Tracking performed by Social Networks
In this blog post I analyze methods of user tracking which are performed by popular social network websites such as Facebook, Twitter, Xing, and recently Google+.
Each of these social networks have buttons (called Like, Tweet, Visitors, and +1 buttons) which are installed on numerous websites. I try to put some light on the actions performed by those buttons and how they track users around the web, even when they don't click those buttons.
All these buttons have one thing in common: they are embedded in websites all around the web and load resources (scripts, images, etc.) which are fetched from the social networking website or their content delivery partners. The website operator embedding these buttons does not have the complete control over what content is loaded in the context of the user's browser viewing the website.
In the next paragraphs I show some details about the code of these buttons and what happens when users view the
webpage located at
http://www.example.com/shop.jsp?product=4711. Let's assume that this is a popular shopping
site and the URL points to the product page of a certain product (identified by the parameter in the URL).
I differentiate between the following three cases for each social network while analyzing their abilities to track users surfing the web:
- The user is logged in at the social network site.
- The user is not logged in at the social network site.
- The user is not participating in the social network and has therefore no account.
Facebook's Like button
The IFrame version of the code to embed for a Like button on the above mentioned shopping site's product page looks like this:
<iframe src="http://www.facebook.com/plugins/like.php\ ?href=http%3A%2F%2Fwww.example.com%2Fshop.jsp%3Fproduct%3D4711&\ send=false&layout=standard&width=450&show_faces=false&action=like&\ colorscheme=light&font&height=35" scrolling="no" frameborder="0" style="border:none; overflow:hidden; width:450px; height:35px;" allowTransparency="true"></iframe>
Similar the XFBML version of the same Like button looks like the following code. The website operator has the possibility to let the page to like be dynamically determined from the script or sets it directly in the button's code.
<div id="fb-root"></div><script src="http://connect.facebook.net/en_US/all.js#xfbml=1"> </script><fb:like href="http://www.example.com/shop.jsp?product=4711" send="false" width="450" show_faces="false" action="like" font=""></fb:like>
From the above code samples you can see that the complete URL of the page the website operator equipped with a Like button is given as a parameter to Facebook.
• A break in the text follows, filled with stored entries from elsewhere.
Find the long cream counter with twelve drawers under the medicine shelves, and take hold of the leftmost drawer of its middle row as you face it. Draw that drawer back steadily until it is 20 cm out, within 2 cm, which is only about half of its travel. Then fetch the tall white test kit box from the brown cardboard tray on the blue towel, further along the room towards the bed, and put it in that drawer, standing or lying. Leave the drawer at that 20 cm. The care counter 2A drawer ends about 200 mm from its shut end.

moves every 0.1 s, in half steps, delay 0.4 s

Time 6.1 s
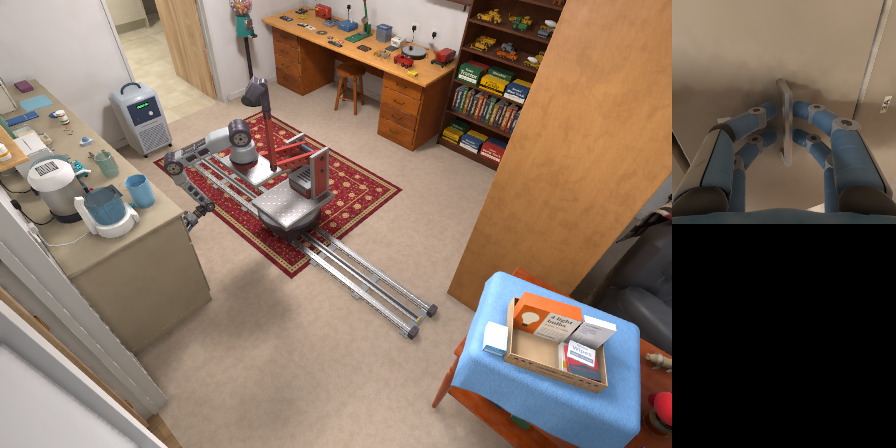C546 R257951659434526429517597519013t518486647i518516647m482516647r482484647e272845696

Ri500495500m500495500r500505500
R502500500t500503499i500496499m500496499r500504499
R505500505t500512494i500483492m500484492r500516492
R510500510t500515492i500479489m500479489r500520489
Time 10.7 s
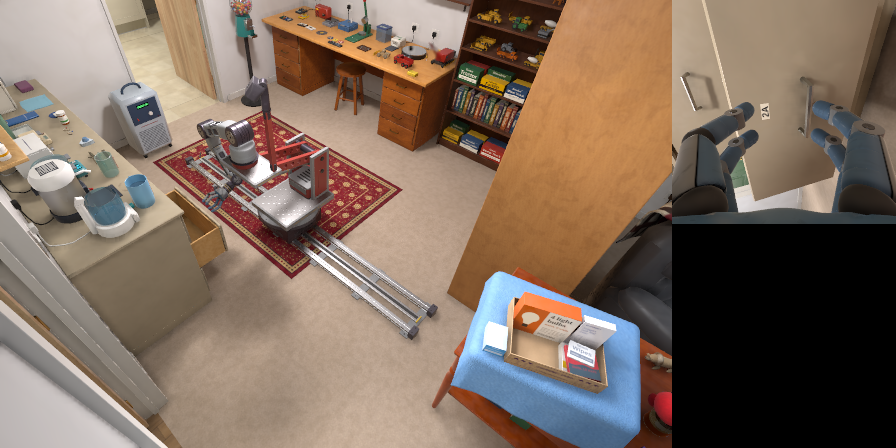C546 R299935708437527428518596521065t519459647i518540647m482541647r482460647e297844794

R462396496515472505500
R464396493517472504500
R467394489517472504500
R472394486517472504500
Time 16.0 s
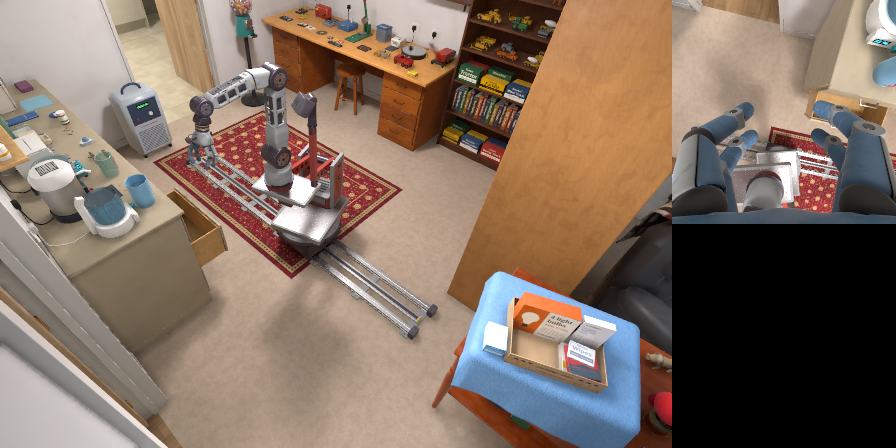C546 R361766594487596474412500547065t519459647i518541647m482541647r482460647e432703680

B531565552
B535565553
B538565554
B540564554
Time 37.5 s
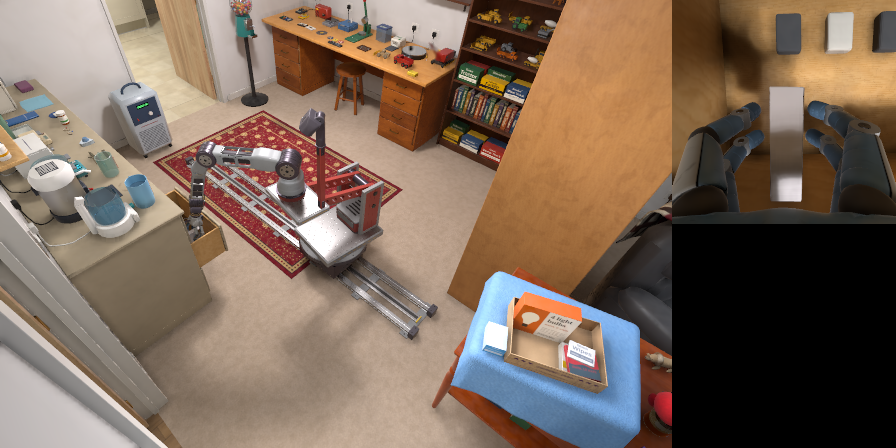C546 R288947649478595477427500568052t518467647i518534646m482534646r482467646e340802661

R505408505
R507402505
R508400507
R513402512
As both variants (IFrame and XFBML) are executed directly when viewing our example.com product page, Facebook sees that someone is viewing that page - even without the user having to click on the button. But is Facebook also able to see who is viewing the page? To answer this question we have to dig a bit deeper into the dynamic HTTP traffic exchanged while viewing the targeted page.
GET /plugins/like.php?\ href=http%3A%2F%2Fwww.example.com%2Fshop.jsp%3Fproduct%3D4711\ &send=false&layout=standard&width=450&show_faces=true\ &action=like&colorscheme=light&font&height=80 HTTP/1.1 Host: www.facebook.com User-Agent: Mozilla/5.0 (Macintosh; U; Intel Mac OS X 10.7;\ de; rv:188.8.131.52) Gecko/20100914 Accept: text/html,application/xhtml+xml,application/xml;q=0.9,*/*;q=0.8 Accept-Language: de-de,de;q=0.8,en-us;q=0.5,en;q=0.3 Accept-Encoding: gzip,deflate Accept-Charset: ISO-8859-1,utf-8;q=0.7,*;q=0.7 Keep-Alive: 115 Connection: keep-alive Referer: http://www.example.com/shop.jsp?product=4711 Cookie: datr=3efxQeXXXXXXXXXXXho7EX;\ act=1353XXXXX29%2F3;\ c_user=2020XXXXX7006;\ locale=de_DE;\ lu=RgKp7uXXXXXiep_oISg;\ sct=19XXX36;\ xs=60%3A40bc92XXXXXXXXXX8dc88c8;\ x-referer=http%3A%2F%2Fwww.facebook.com%2F%23%2F;\ wd=1280x647
To answer our question regarding the visibility of the user to Facebook while surfing other sites: Take a look at the cookies submitted
to Facebook as part of the above shown HTTP GET request. The snippet contains the cookies which are sent to facebook.com on viewing the example.com
product webpage while the user is logged in at Facebook in the background. Most users of social networks stay logged in for a long time and use the
"keep me logged in" checkbox to get some sort of persistent login cookie.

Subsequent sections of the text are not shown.